Near-exponential surface densities as hydrostatic, nonequilibrium profiles in galaxy discs

TL;DR

This paper proposes steady state distribution functions for galaxy disc stars that naturally produce near-exponential surface density profiles, explaining their ubiquity across galaxy types through physical and hydrodynamic principles.

Contribution

It introduces a new class of steady state distribution functions that generate surface density profiles resembling exponential discs, accounting for observed universality and diversity.

Findings

Profiles often resemble Type I exponentials, especially at moderate Sersic indices.

Profiles can appear as broken, Type II or III in certain parameter ranges.

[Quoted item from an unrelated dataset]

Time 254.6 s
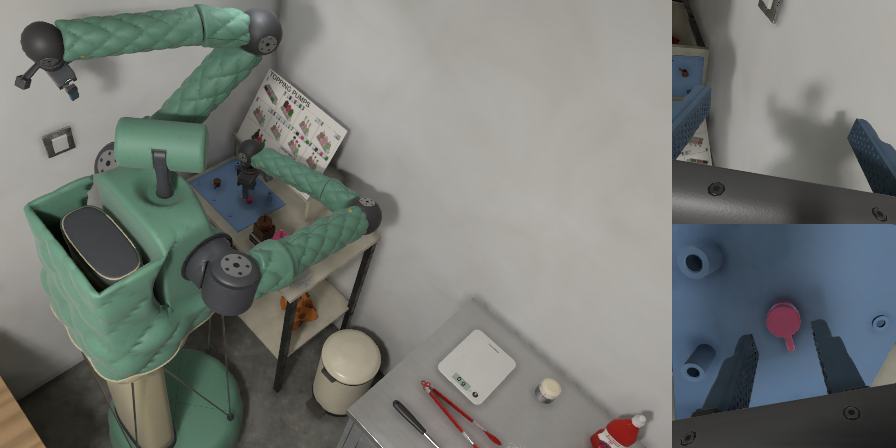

Velocity dispersion profiles follow low order power-laws.

Abstract

Apparent exponential surface density profiles are nearly universal in galaxy discs across Hubble types, over a wide mass range, and a diversity of gravitational potential forms. Several processes have been found to produce exponential profiles, including the actions of bars and spirals, and clump scattering, with star scattering a common theme in these. Based on reasonable physical constraints, such as minimal entropy gradients, we propose steady state distribution functions for disc stars, applicable over a range of gravitational potentials. The resulting surface density profiles are generally a power-law term times a Sersic-type exponential. Over a modest range of Sersic index values, these profiles are often indistinguishable from Type I exponentials, except at the innermost radii. However, in certain parameter ranges these steady states can appear as broken, Type II or III profiles. The corresponding velocity dispersion profiles are low order power-laws. A chemical potential associated with scattering can help understand the effects of long range scattering. The steady profiles are found to persist through constant velocity expansions or contractions in evolving discs. The proposed distributions and profiles are simple and solve the stellar hydrodynamic equations. They may be especially relevant to thick discs, which have settled to a steady form via scattering.